Results Patients had been followed-up for a mean of 21,67 ± ds 11,05 (06–43) months. Significant decreases (p<0.05) were found in Rodnan skin score (baseline: 12.28; end of follow-up: 11.67), visual activity score (baseline mean value: 6.8 mm; end of follow-up: 4.2. A significant increase (p<0.05) FVC (baseline: 92.35; end of follow-up: 95.44), FEV (baseline: 86.5; end of follow-up: 90.43), DLCO (baseline: 57.15; end of follow-up: 66.75), and NTpro BNP (baseline: 345.19; end of follow-up: 62.29). PAP values did not change during the observation (baseline: 29.77mmHg; end of follow-up: 26.57). During the follow-up, pulmonary fibrosis, as established on a radiological level, was found to be ameliorated in 2 out of the 14 evaluable patients, worsened in 3, and unchanged in 9.
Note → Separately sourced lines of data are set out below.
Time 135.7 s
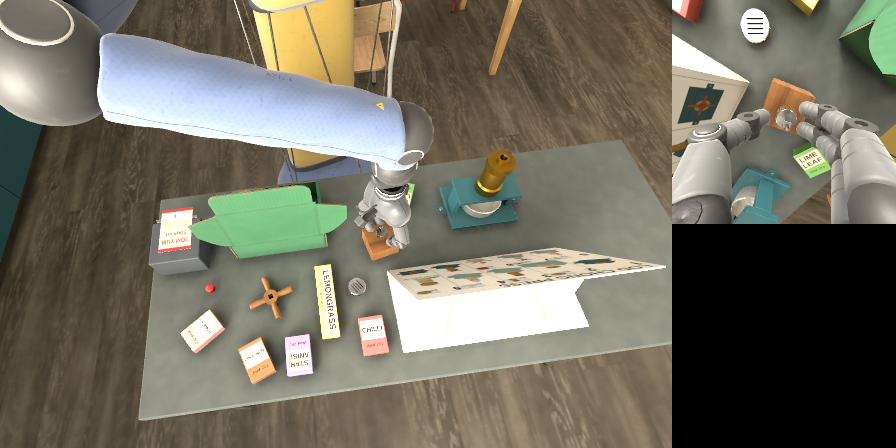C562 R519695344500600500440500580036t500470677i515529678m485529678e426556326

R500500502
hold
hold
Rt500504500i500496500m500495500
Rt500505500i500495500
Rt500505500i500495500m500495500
Conclusions A promising role of RTX in an intensified protocol of induction therapy can be envisaged in patients for whom avoiding prolonged immunosuppressive therapy particularly appealing. Our data confirm the opportunity to consider the regimens of BL depletion in the treatment of the most severe or refractory forms of SS.